LiRa: A New Likelihood-Based Similarity Score for Collaborative Filtering
This work addresses a key challenge in collaborative filtering for recommender systems, offering potential improvements in accuracy and scalability, though it appears incremental as it builds on existing similarity evaluation methods.
The paper tackled the problem of evaluating similarity between users in recommender systems with high missing data rates by introducing LiRa, a likelihood-based similarity score, which was shown to be more effective than traditional methods like Pearson correlation in identifying similar users.

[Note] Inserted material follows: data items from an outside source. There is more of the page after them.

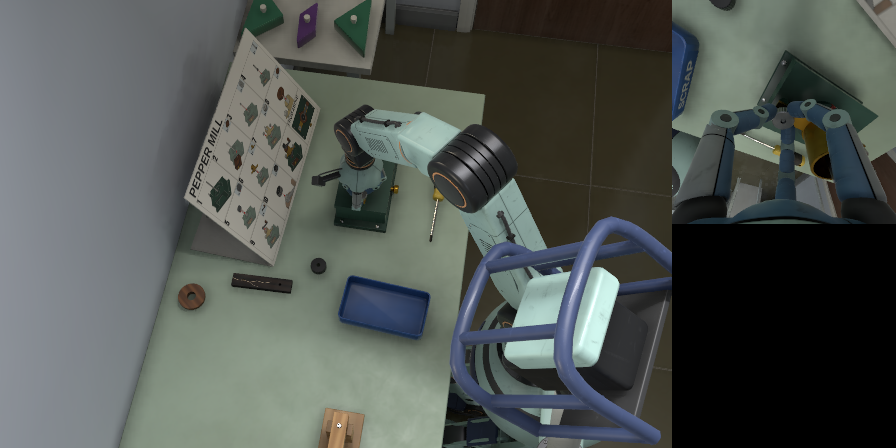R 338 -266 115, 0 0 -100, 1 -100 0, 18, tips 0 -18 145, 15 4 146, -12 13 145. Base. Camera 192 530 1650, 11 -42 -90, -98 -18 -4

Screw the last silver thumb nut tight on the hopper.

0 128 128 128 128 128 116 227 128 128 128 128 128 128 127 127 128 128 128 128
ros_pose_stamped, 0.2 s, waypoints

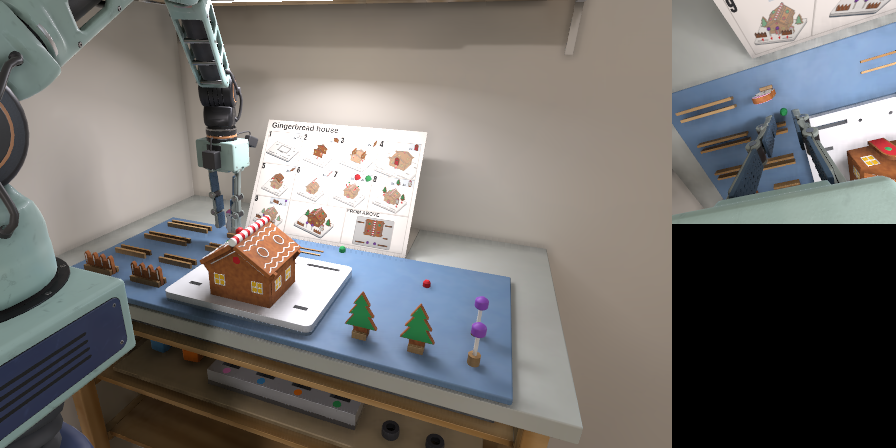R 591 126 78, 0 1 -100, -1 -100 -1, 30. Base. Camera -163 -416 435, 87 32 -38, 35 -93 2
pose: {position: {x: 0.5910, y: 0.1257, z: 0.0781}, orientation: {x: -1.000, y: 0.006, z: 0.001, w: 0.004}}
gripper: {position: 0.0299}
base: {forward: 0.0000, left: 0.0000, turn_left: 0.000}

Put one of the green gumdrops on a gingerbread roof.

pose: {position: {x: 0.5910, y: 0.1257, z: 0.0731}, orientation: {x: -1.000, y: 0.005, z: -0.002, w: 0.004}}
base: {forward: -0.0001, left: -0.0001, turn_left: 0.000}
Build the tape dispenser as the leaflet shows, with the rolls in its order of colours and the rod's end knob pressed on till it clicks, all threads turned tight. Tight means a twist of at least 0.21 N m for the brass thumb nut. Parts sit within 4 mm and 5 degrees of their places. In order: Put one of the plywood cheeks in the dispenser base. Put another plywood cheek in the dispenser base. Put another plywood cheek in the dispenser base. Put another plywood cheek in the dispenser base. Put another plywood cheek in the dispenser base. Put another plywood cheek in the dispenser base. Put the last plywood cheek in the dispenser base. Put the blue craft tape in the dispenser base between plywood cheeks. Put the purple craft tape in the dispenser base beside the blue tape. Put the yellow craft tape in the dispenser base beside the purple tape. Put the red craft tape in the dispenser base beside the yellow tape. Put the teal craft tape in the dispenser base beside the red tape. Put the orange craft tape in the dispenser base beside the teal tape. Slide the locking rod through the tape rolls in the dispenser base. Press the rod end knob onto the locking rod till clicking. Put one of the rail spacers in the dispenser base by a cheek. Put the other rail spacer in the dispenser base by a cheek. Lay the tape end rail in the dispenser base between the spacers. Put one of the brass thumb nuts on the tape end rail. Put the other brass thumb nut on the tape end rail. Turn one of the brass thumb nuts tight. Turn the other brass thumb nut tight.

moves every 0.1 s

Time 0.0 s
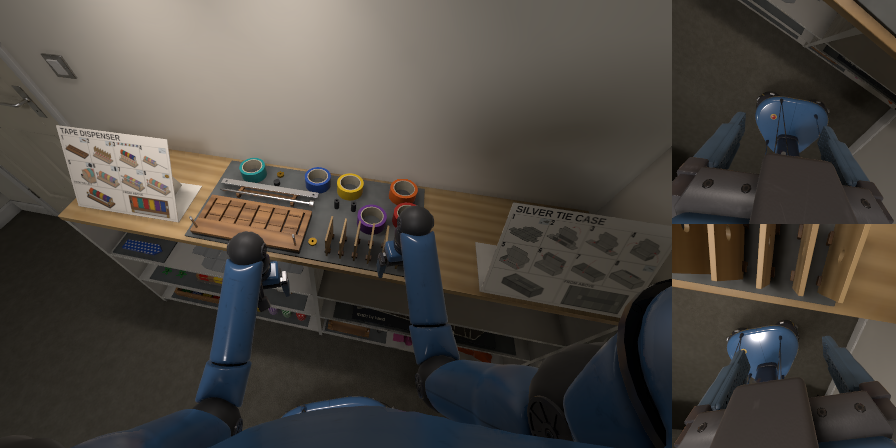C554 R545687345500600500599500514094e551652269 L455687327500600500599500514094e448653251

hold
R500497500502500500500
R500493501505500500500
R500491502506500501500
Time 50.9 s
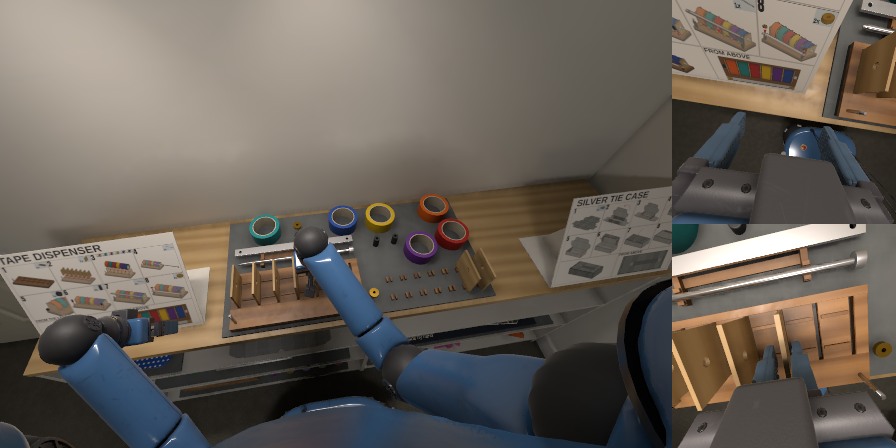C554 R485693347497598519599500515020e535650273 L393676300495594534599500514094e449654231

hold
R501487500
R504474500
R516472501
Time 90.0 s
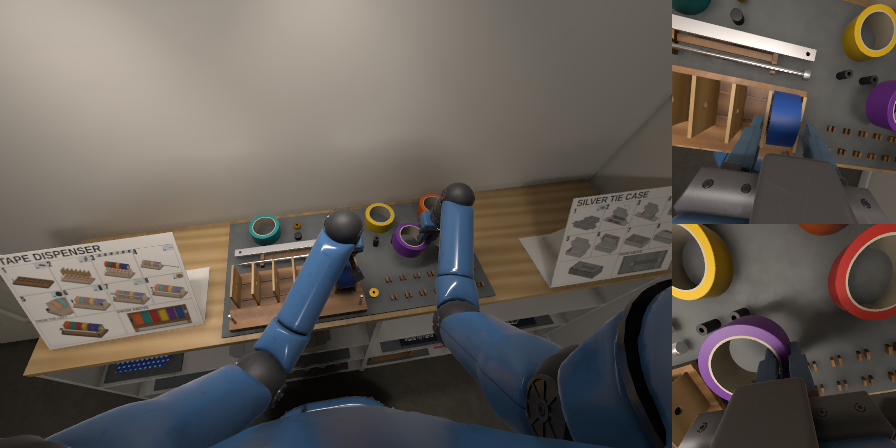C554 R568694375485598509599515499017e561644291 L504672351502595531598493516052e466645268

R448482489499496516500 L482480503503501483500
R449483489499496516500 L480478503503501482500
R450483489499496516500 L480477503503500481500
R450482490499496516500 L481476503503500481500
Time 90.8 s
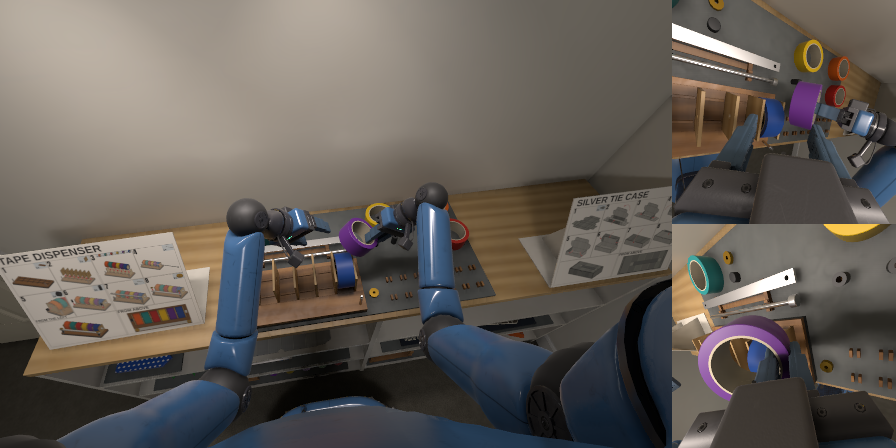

Recommender system data presents unique challenges to the data mining, machine learning, and algorithms communities. The high missing data rate, in combination with the large scale and high dimensionality that is typical of recommender systems data, requires new tools and methods for efficient data analysis. Here, we address the challenge of evaluating similarity between two users in a recommender system, where for each user only a small set of ratings is available. We present a new similarity score, that we call LiRa, based on a statistical model of user similarity, for large-scale, discrete valued data with many missing values. We show that this score, based on a ratio of likelihoods, is more effective at identifying similar users than traditional similarity scores in user-based collaborative filtering, such as the Pearson correlation coefficient. We argue that our approach has significant potential to improve both accuracy and scalability in collaborative filtering.